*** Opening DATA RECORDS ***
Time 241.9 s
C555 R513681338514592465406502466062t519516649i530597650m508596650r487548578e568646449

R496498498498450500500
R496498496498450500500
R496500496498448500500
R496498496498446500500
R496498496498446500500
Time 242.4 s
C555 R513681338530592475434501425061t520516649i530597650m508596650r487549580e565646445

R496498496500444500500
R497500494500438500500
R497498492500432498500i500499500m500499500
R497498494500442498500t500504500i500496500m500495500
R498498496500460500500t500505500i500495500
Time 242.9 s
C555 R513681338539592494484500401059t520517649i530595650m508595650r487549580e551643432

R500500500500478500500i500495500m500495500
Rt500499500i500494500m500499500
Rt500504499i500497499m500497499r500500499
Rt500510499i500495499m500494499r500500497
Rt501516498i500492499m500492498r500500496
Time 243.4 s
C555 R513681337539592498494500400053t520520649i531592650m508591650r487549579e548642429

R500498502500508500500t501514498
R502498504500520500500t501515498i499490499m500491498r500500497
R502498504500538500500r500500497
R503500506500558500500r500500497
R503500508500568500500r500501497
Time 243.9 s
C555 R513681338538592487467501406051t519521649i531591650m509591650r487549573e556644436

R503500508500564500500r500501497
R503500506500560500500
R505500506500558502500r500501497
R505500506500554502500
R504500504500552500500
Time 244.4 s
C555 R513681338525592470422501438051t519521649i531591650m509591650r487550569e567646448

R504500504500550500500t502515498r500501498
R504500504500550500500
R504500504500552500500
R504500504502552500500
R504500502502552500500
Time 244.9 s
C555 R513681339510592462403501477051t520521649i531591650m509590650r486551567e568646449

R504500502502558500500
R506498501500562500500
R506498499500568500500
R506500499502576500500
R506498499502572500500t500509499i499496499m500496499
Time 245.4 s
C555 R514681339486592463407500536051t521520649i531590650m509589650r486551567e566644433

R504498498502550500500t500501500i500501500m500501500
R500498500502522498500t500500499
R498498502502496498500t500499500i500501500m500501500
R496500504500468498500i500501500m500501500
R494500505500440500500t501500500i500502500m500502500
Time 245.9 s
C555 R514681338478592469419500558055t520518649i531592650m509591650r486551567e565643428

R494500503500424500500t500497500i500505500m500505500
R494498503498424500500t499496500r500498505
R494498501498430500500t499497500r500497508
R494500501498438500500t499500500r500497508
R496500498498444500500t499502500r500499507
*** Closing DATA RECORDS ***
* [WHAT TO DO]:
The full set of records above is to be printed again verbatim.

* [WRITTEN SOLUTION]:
Time 241.9 s
C555 R513681338514592465406502466062t519516649i530597650m508596650r487548578e568646449

R496498498498450500500
R496498496498450500500
R496500496498448500500
R496498496498446500500
R496498496498446500500
Time 242.4 s
C555 R513681338530592475434501425061t520516649i530597650m508596650r487549580e565646445

R496498496500444500500
R497500494500438500500
R497498492500432498500i500499500m500499500
R497498494500442498500t500504500i500496500m500495500
R498498496500460500500t500505500i500495500
Time 242.9 s
C555 R513681338539592494484500401059t520517649i530595650m508595650r487549580e551643432

R500500500500478500500i500495500m500495500
Rt500499500i500494500m500499500
Rt500504499i500497499m500497499r500500499
Rt500510499i500495499m500494499r500500497
Rt501516498i500492499m500492498r500500496
Time 243.4 s
C555 R513681337539592498494500400053t520520649i531592650m508591650r487549579e548642429

R500498502500508500500t501514498
R502498504500520500500t501515498i499490499m500491498r500500497
R502498504500538500500r500500497
R503500506500558500500r500500497
R503500508500568500500r500501497
Time 243.9 s
C555 R513681338538592487467501406051t519521649i531591650m509591650r487549573e556644436

R503500508500564500500r500501497
R503500506500560500500
R505500506500558502500r500501497
R505500506500554502500
R504500504500552500500
Time 244.4 s
C555 R513681338525592470422501438051t519521649i531591650m509591650r487550569e567646448

R504500504500550500500t502515498r500501498
R504500504500550500500
R504500504500552500500
R504500504502552500500
R504500502502552500500
Time 244.9 s
C555 R513681339510592462403501477051t520521649i531591650m509590650r486551567e568646449

R504500502502558500500
R506498501500562500500
R506498499500568500500
R506500499502576500500
R506498499502572500500t500509499i499496499m500496499
Time 245.4 s
C555 R514681339486592463407500536051t521520649i531590650m509589650r486551567e566644433

R504498498502550500500t500501500i500501500m500501500
R500498500502522498500t500500499
R498498502502496498500t500499500i500501500m500501500
R496500504500468498500i500501500m500501500
R494500505500440500500t501500500i500502500m500502500
Time 245.9 s
C555 R514681338478592469419500558055t520518649i531592650m509591650r486551567e565643428

R494500503500424500500t500497500i500505500m500505500
R494498503498424500500t499496500r500498505
R494498501498430500500t499497500r500497508
R494500501498438500500t499500500r500497508
R496500498498444500500t499502500r500499507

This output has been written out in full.